GPRI members and adjunct members who have funded the 2001 program include BP, Phillips, Texaco, TotalFinaElf and Schlumberger. GPRI is a cooperative of major oil companies that created a platform for development of joint ventures.
Ian D. Palmer, palmerid@bp.com, and Hans H. Vaziri, vazirih@bp.com, of BP in Houston, Texas; John D. McLennan, jdmclennan@advantekinternational.com, of Advantek International Corp., Houston; and David Burnett, burnett@gpri.org, of Global Petroleum Research Institute, College Station, Texas, supplied this information.
Subsea multiphase pump module
With the Norwegian government's Demo 2000 research and development program and at least one producing company (Norsk Hydro), Kværner Eureka and Kværner Oilfield Products have designed and manufactured a compact subsea multiphase pump module for handling dry and wet production in up to 6,500 ft (2,000 m) of water.

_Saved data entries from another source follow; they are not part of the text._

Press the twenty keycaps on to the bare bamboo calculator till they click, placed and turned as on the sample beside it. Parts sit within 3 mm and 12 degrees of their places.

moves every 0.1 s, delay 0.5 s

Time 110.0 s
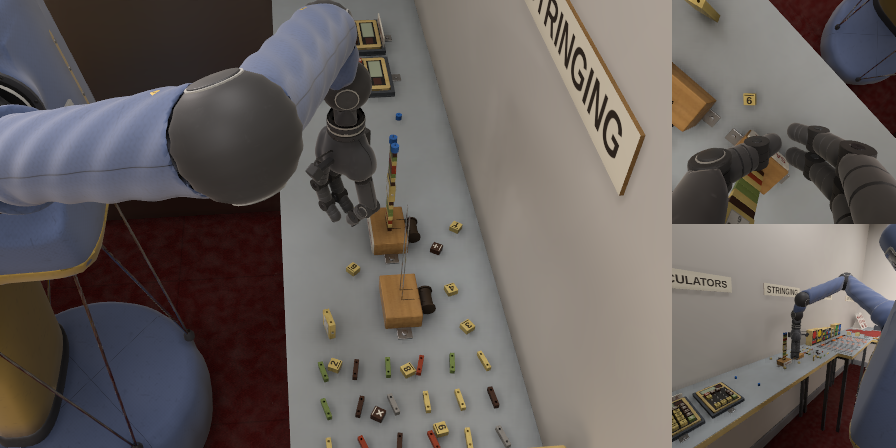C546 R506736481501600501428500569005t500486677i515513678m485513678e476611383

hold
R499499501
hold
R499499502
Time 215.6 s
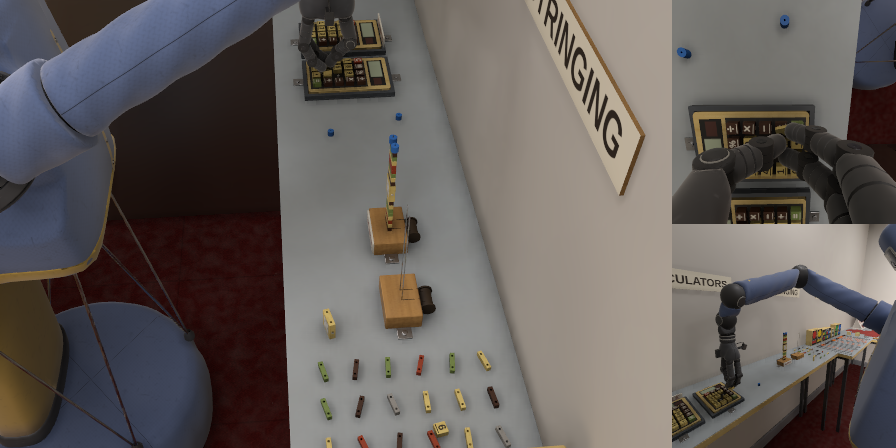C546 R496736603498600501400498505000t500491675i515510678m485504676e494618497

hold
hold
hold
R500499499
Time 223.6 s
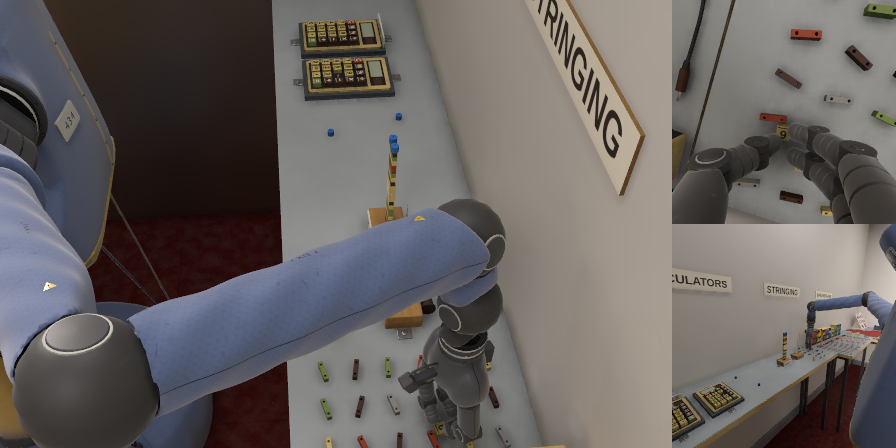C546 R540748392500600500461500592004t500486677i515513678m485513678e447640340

Under the research program, the Norwegian government granted Kværner Eureka funds for maximizing, testing, verifying and documenting the subsea wet gas compressor and multiphase pump module. It is believed to be one of only two twin-screw, volumetric pumps under development for subsea applications. The company said that compared to helico-axial pump systems also being developed for subsea use, the Kværner twin-screw pump has a rugged, uncomplicated design.
The multiphase pump project is among several being undertaken by Kværner under Demo 2000, said Ove F. Jahnsen, Kværner senior technical adviser. The others involve miniaturizing or maximizing larger production components used by the offshore petroleum industry, he said.

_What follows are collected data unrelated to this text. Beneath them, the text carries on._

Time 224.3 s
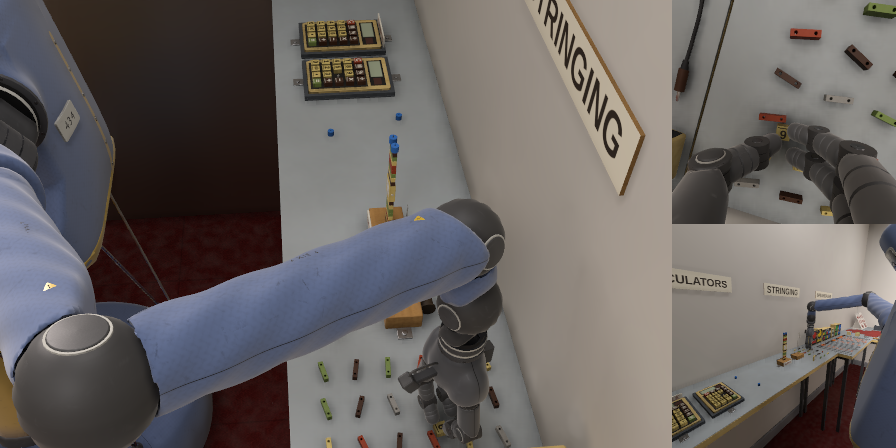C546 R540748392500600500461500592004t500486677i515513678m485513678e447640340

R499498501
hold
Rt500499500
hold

The Demo 2000 multiphase pump module will weigh about 45 tons. And though its design life is 20 years - with estimated maintenance intervals from 2 to 5 years - it will have a "plug-and-play" capability that would allow a floating vessel to switch out entire pump modules with a minimum of downtime and cost, Jahnsen said.
The subsea multiphase design data are based on specifications dictated by Norsk Hydro's Sogn development area in the North Sea (though the pump is designed for much deeper water). This area includes the Fram and Gjøa fields and their satellites, among others. Gas production from this general area contains high concentrations of propane and butane. The multiphase pump's ability to act as a pump and compressor would allow stripping out of these gas products for transport to shore, which given enough volume from Sogn area reservoirs, could give Norway a petro-chemicals manufacturing capability.

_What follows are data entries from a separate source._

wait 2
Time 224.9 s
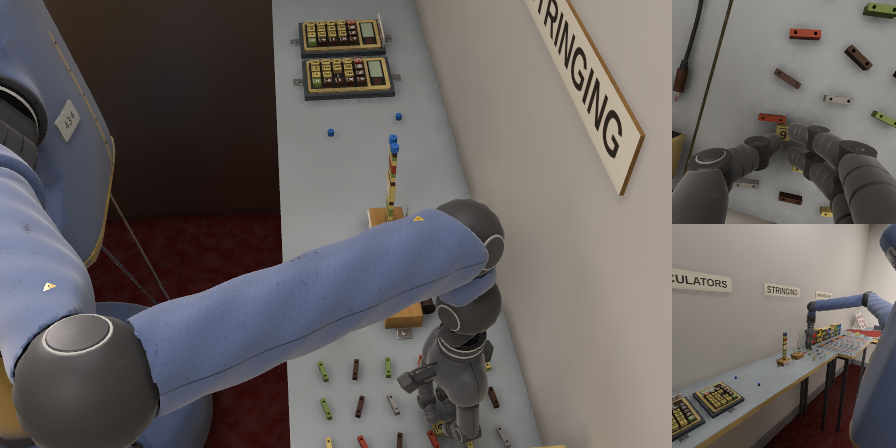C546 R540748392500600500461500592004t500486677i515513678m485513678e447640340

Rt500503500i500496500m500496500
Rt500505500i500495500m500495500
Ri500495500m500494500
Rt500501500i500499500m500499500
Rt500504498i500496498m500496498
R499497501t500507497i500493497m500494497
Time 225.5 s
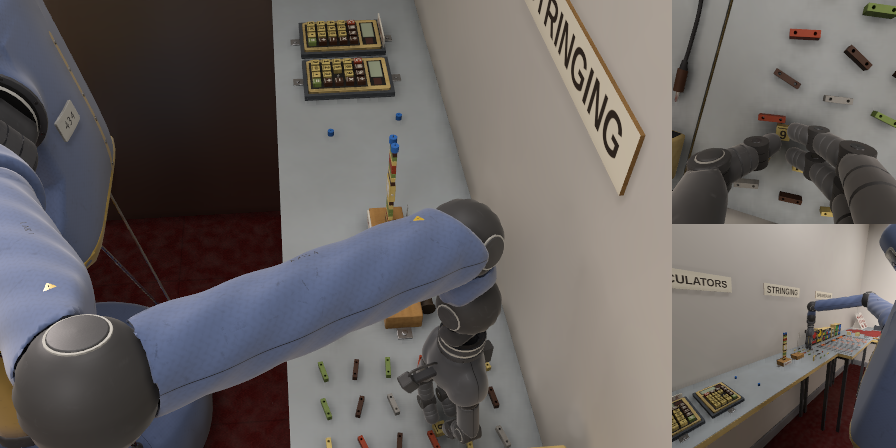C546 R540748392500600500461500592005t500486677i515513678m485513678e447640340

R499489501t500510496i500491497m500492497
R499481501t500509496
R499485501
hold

The subsea multiphase pump is based on a twin-screw, positive displacement pump, which can transport liquids and gases. The pressure boost is independent of gas void fraction, said Jahnsen, so the pump would be ideal as a wet gas compressor capable of handling gas slugs. In addition to the 6,500-ft (1,983-m) water depth capability, the pump must be able to operate with 2,900-psi differential pressure across the housing, which translates to 5,800-psi internal pressure at the full design water depth.
In this project, Kværner Eureka is working with Germany's Bornemann Pumps, which will supply the twin-screw pump, an off-the-shelf product modified to work inside the compact, subsea module (Figure 3).
In Norway, a prototype subsea multiphase pump is being tested at the Kværner Eureka production facility near Oslo, said Jahnsen. The test medium for initial pump testing is water.
Officials with Kværner Oilfield Products said the completed pump module would be offered for use in similar field setups in the Gulf of Mexico and off West Africa.